I am planning to purchase a server (Dell PowerEdge R740) with SSDs in RAID 10, and my priorities are write performance and data integrity. It will be running Linux. The SSDs have write caches with power loss protection.

It seems like these are my RAID options:

  • PERC H330 (no cache), software RAID (pass-through)
  • PERC H330 (no cache), hardware RAID (write-through)
  • PERC H730P (2 Gb NV cache), hardware RAID (write-through)
  • PERC H740P (8 Gb NV cache), hardware RAID (write-through)

My questions:

  • Are any of these configurations at risk for data loss or corruption on power loss?
  • Which configuration should I expect to have the best write performance?
  • Are there any other benefits to an NV cache that I haven't considered?

Related questions:

sourcenouveau
  • 489
  • 1
  • 5
  • 18
  • 1
    Counter-intuitively, hardware RAID controller setups backed by SSDs might perform with less than the expected maximum throughput when write-back caching is enabled. But I see you are only considering write-through already, so you seem to be aware of that. – the-wabbit Oct 04 '17 at 10:56

4 Answers4

16

If used with SSDs without powerloss-protected write cache, the RAID controller's NVCACHE is extemely important to obtain good performance.

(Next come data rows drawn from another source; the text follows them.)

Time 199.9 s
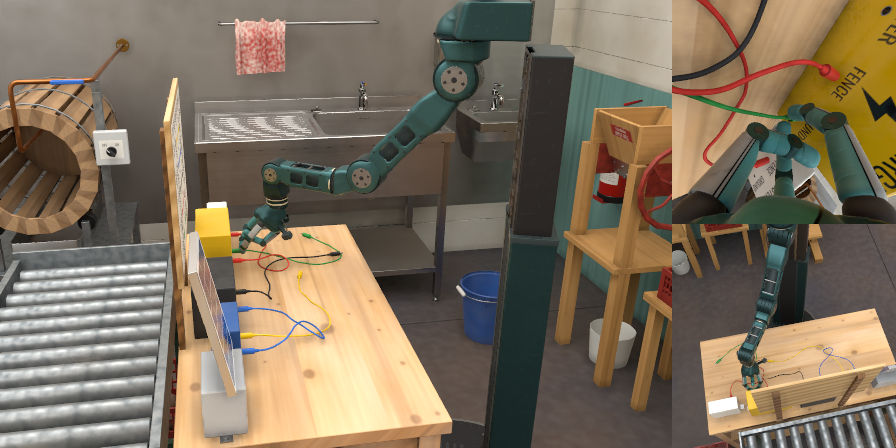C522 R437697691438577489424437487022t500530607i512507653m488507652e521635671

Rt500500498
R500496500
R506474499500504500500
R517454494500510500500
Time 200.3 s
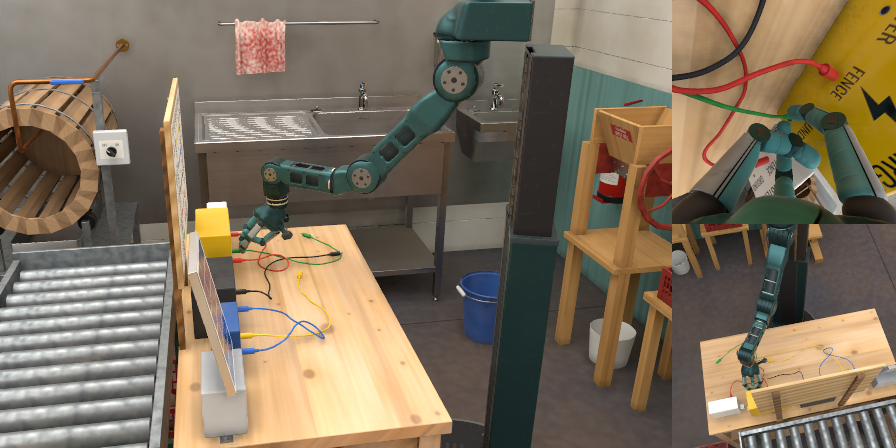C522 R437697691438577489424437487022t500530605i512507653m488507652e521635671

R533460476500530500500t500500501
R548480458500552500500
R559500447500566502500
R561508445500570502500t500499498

However, as you are using SSDs with powerloss-protected write caches, performance should not vary much between the various options. On the other hand, there are other factors to consider:

  • with hardware RAID is often simpler to identify and replace a failed disk: the controller clearly marks the affected drive (eg: with an amber light) and replacing it is generally as simple as pull the old drive/insert the new one. With a software RAID solution, you need to enter the appropriate commands to indentify and replace the failed drive;
  • hardware RAID presents the BIOS a single volume for booting, while software RAID shows the various component devices;
  • with the right controller (ie: H730 or H740) and disks (SAS 4Kn) you can very easily enable the extended data integrity field (T10/T13);
  • hardware RAID runs an opaque, binary blob on which you have no control;
  • Linux software RAID is much more flexible than any hardware RAID I ever used.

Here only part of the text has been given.